Trouble replicating results in "multiple fields guide"

So, I decided to try out using multiple fields as input to get better results following this guide here

I run the exact same test setup as in the guide (although on Ubuntu 14.04 LTS instead of a Mac), running the exact same commands, on the exact same data with the exact same search_def.json files. I first ran the Basic swarm with one field here as the “control test” with a slightly higher error rate result of 2.1, which is fine.
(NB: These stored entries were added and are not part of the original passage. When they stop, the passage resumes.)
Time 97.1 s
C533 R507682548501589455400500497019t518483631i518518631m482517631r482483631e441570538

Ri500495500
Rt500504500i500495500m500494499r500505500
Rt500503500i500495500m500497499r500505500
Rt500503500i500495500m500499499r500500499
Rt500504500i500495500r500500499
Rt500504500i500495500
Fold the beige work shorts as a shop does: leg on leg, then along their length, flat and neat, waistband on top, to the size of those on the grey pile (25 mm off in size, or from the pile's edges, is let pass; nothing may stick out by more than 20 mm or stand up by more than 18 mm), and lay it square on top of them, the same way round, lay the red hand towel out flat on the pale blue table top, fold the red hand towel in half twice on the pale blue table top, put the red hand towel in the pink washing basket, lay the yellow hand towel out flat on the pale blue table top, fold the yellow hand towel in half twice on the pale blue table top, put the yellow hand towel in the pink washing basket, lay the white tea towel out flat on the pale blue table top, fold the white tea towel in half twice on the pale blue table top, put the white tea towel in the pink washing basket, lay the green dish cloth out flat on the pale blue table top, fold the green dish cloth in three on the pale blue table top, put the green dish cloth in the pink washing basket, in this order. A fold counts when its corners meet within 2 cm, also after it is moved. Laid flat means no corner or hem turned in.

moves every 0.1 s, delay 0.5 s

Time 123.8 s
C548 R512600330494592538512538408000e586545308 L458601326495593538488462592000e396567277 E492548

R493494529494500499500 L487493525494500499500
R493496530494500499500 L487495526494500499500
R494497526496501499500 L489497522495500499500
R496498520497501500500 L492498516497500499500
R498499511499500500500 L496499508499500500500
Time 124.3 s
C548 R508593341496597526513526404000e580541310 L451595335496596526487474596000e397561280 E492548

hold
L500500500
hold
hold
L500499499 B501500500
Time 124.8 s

Next, I followed the Multiple fields example 1 guide here. The predicted results were pretty good, my error score was a bit higher at 1.99% than the guide’s 0.88%, although the main problem had to do with the swarms assessment of the field contributions which were quite different.
The 1st time, I got these results, although I’ll ignore them assuming something went really wrong somewhere.

Field Contributions:

{   u'metric1': 0.0,
    u'metric2': 1.5404411210203293,
    u'metric3': -111.60297906162586,
    u'metric4': -119.64311053972988,
    u'metric5': -120.26278962342069}

the 2nd time,
Field Contributions:

{   u'metric1': 0.0,
    u'metric2': 20.773117774925623,
    u'metric3': -111.60297906162586,
    u'metric4': -155.41099945573757,
    u'metric5': -120.26278962342069}

The 3rd time,
Field Contributions:

{   u'metric1': 0.0,
    u'metric2': 18.53701573428193,
    u'metric3': -111.60297906162586,
    u'metric4': -165.92191109011168,
    u'metric5': -120.26278962342069}

Additionally, when I plotted the results on a graph, both the predictions and anomaly scores were more jittery than the plotted predictions and anomaly scores of the control test of Basic swarm with one field. This is something that I’ve experienced multiple times on my own data sets. Even though the swarm says that certain other fields contributed to a lower error score than without those fields, the resultant predictions and anomaly scores were always more jittery or simply worse.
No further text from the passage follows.